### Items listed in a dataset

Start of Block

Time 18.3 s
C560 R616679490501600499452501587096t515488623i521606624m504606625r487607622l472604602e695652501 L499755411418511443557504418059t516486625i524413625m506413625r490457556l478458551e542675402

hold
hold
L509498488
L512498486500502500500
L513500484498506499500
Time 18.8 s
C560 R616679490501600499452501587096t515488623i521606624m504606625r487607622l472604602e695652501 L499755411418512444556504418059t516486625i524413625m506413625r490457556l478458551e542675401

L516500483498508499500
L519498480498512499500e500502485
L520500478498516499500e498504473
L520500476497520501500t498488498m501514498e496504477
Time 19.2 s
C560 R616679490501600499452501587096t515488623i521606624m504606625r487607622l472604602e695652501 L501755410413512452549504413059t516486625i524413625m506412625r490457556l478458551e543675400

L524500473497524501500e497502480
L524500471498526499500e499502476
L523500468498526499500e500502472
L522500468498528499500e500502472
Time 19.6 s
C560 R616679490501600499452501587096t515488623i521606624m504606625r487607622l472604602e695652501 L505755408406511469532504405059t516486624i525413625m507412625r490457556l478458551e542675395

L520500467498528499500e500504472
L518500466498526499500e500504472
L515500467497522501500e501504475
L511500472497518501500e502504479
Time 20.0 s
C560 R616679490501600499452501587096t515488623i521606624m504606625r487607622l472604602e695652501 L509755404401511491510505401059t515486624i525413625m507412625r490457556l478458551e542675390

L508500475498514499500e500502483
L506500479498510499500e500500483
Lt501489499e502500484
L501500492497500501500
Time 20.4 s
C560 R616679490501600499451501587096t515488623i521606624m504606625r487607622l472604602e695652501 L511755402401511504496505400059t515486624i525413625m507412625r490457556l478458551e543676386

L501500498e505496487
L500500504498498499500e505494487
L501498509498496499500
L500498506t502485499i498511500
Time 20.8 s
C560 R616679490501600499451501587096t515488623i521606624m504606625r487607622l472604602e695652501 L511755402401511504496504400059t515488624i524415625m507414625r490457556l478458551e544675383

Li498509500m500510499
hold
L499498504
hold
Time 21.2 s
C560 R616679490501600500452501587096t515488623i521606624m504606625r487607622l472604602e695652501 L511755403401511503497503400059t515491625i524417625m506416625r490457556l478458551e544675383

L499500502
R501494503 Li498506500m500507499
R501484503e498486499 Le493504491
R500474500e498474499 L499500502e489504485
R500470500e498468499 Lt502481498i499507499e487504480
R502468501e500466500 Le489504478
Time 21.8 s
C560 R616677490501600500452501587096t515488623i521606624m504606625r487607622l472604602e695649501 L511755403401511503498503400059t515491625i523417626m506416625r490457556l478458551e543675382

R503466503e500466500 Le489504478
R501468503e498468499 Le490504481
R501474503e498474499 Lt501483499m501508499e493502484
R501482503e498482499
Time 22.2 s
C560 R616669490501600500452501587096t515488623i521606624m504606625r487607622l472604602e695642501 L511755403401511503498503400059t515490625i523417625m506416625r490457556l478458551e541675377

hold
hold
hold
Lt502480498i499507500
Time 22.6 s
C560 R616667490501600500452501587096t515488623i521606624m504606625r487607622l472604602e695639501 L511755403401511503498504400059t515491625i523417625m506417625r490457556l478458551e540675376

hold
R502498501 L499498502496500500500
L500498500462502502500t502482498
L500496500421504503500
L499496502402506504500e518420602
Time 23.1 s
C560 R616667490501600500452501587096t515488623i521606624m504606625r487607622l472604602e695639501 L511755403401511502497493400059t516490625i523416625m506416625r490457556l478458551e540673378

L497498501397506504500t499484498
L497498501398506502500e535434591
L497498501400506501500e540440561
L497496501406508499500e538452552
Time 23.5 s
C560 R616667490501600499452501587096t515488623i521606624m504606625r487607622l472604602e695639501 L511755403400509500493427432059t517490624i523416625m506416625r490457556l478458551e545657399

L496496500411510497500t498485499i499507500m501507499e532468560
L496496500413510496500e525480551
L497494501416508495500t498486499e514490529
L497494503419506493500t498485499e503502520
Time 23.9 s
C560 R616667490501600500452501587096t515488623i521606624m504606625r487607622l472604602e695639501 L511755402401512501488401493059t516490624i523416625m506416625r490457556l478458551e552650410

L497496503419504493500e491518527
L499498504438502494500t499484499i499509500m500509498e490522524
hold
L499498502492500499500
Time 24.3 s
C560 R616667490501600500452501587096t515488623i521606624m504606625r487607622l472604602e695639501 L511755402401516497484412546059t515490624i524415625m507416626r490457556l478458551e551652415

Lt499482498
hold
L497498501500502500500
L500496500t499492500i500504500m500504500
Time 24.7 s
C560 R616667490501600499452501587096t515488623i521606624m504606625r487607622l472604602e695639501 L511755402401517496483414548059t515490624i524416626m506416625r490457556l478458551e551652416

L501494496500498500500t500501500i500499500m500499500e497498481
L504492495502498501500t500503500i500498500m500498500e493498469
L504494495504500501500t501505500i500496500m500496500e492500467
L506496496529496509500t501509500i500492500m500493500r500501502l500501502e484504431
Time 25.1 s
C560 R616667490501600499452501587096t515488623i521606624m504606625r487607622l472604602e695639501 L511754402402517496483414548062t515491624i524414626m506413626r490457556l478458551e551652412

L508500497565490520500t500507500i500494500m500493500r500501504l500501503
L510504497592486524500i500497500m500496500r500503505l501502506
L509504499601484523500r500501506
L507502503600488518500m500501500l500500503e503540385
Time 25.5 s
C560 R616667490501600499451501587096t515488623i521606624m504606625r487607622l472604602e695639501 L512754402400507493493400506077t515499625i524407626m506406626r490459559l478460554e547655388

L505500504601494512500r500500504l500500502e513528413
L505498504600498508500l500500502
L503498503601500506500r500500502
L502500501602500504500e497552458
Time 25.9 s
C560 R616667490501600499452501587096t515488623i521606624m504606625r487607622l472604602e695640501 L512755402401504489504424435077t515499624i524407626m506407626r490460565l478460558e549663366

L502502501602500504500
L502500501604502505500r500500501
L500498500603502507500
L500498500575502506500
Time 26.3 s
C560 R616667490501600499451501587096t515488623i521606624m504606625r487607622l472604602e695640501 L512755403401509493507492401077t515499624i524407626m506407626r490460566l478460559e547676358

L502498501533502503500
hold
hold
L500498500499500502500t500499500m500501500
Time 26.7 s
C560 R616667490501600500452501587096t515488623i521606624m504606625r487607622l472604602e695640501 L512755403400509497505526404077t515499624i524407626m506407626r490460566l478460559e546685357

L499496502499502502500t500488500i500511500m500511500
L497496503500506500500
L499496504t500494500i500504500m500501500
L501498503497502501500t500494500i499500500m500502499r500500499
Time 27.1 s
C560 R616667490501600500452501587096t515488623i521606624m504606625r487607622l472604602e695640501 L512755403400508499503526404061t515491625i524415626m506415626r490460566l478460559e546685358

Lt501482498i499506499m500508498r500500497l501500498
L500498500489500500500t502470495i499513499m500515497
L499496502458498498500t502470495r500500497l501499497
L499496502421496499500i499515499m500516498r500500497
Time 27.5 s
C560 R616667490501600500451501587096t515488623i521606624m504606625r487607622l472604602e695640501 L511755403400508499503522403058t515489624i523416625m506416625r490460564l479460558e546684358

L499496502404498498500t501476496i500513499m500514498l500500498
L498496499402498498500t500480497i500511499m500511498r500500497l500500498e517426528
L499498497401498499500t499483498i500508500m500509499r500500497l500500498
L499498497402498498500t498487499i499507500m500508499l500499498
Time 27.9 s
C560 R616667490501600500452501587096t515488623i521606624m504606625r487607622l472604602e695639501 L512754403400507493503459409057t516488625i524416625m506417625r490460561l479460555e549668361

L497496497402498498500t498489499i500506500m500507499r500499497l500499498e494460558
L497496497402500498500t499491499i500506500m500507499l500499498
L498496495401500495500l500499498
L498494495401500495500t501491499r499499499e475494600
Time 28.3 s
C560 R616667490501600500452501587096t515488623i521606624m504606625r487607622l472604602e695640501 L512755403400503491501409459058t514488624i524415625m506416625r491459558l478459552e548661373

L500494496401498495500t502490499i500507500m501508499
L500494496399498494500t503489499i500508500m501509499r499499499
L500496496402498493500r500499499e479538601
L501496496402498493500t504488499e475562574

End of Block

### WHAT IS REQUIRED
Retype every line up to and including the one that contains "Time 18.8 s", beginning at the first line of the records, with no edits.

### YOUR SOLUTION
Time 18.3 s
C560 R616679490501600499452501587096t515488623i521606624m504606625r487607622l472604602e695652501 L499755411418511443557504418059t516486625i524413625m506413625r490457556l478458551e542675402

hold
hold
L509498488
L512498486500502500500
L513500484498506499500
Time 18.8 s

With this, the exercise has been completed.